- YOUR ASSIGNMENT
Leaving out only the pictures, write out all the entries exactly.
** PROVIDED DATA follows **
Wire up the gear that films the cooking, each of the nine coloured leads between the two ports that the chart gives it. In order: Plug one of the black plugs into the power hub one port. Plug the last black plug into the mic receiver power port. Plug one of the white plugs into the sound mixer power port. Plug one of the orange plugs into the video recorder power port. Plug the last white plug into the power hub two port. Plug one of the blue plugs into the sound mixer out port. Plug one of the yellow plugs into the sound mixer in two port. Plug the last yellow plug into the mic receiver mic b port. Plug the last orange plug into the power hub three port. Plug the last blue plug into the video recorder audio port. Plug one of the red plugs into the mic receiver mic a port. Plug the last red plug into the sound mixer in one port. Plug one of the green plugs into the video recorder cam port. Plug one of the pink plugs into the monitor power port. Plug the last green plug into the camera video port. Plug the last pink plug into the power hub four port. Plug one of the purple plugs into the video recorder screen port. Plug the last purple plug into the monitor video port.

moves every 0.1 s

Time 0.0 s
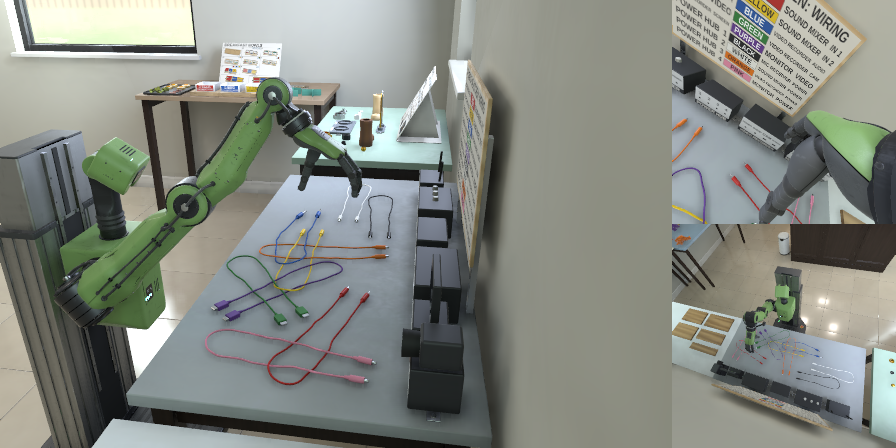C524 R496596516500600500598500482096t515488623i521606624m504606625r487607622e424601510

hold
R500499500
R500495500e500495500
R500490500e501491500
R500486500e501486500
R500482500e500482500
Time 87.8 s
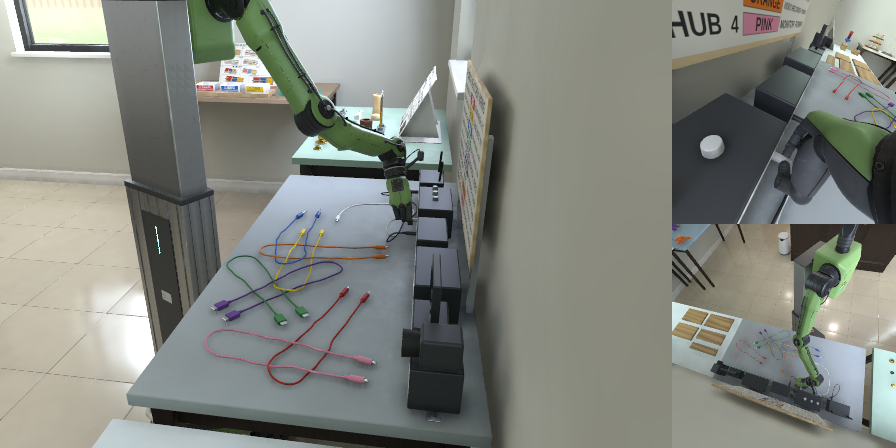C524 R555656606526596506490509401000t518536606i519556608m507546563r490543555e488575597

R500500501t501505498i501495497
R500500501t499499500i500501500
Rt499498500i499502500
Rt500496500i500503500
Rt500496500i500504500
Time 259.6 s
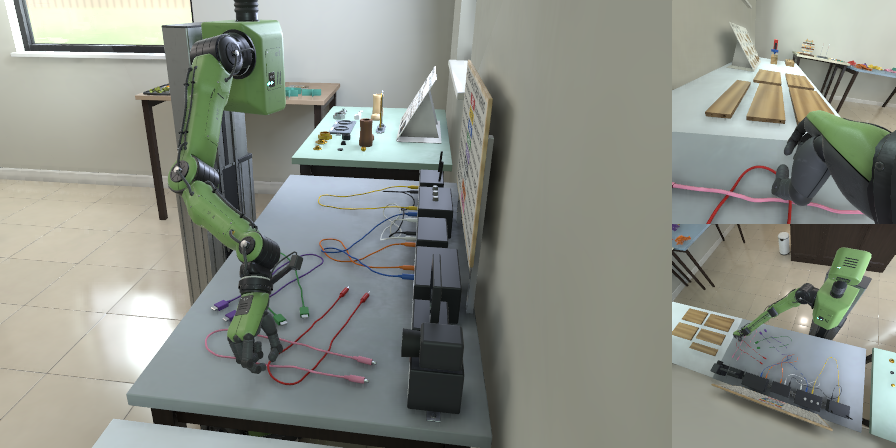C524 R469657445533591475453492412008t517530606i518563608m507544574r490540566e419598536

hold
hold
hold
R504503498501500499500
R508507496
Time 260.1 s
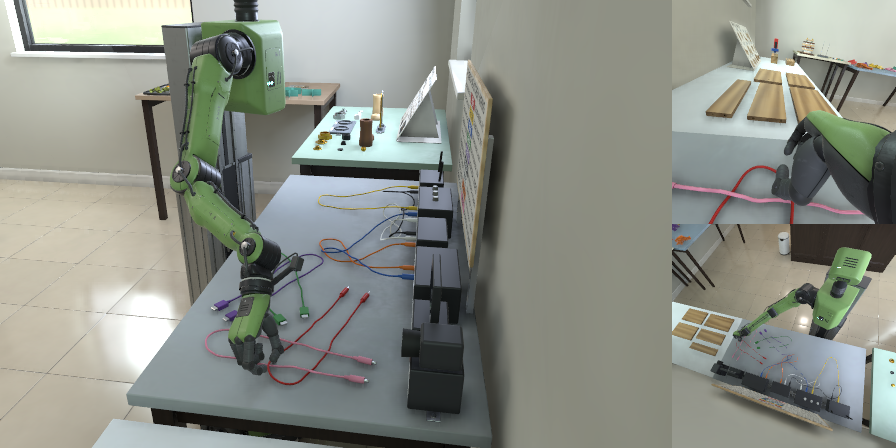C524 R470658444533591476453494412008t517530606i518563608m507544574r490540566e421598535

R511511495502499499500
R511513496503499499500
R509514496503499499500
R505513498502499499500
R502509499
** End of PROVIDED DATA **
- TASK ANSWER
Wire up the gear that films the cooking, each of the nine coloured leads between the two ports that the chart gives it. In order: Plug one of the black plugs into the power hub one port. Plug the last black plug into the mic receiver power port. Plug one of the white plugs into the sound mixer power port. Plug one of the orange plugs into the video recorder power port. Plug the last white plug into the power hub two port. Plug one of the blue plugs into the sound mixer out port. Plug one of the yellow plugs into the sound mixer in two port. Plug the last yellow plug into the mic receiver mic b port. Plug the last orange plug into the power hub three port. Plug the last blue plug into the video recorder audio port. Plug one of the red plugs into the mic receiver mic a port. Plug the last red plug into the sound mixer in one port. Plug one of the green plugs into the video recorder cam port. Plug one of the pink plugs into the monitor power port. Plug the last green plug into the camera video port. Plug the last pink plug into the power hub four port. Plug one of the purple plugs into the video recorder screen port. Plug the last purple plug into the monitor video port.

moves every 0.1 s

Time 0.0 s
C524 R496596516500600500598500482096t515488623i521606624m504606625r487607622e424601510

hold
R500499500
R500495500e500495500
R500490500e501491500
R500486500e501486500
R500482500e500482500
Time 87.8 s
C524 R555656606526596506490509401000t518536606i519556608m507546563r490543555e488575597

R500500501t501505498i501495497
R500500501t499499500i500501500
Rt499498500i499502500
Rt500496500i500503500
Rt500496500i500504500
Time 259.6 s
C524 R469657445533591475453492412008t517530606i518563608m507544574r490540566e419598536

hold
hold
hold
R504503498501500499500
R508507496
Time 260.1 s
C524 R470658444533591476453494412008t517530606i518563608m507544574r490540566e421598535

R511511495502499499500
R511513496503499499500
R509514496503499499500
R505513498502499499500
R502509499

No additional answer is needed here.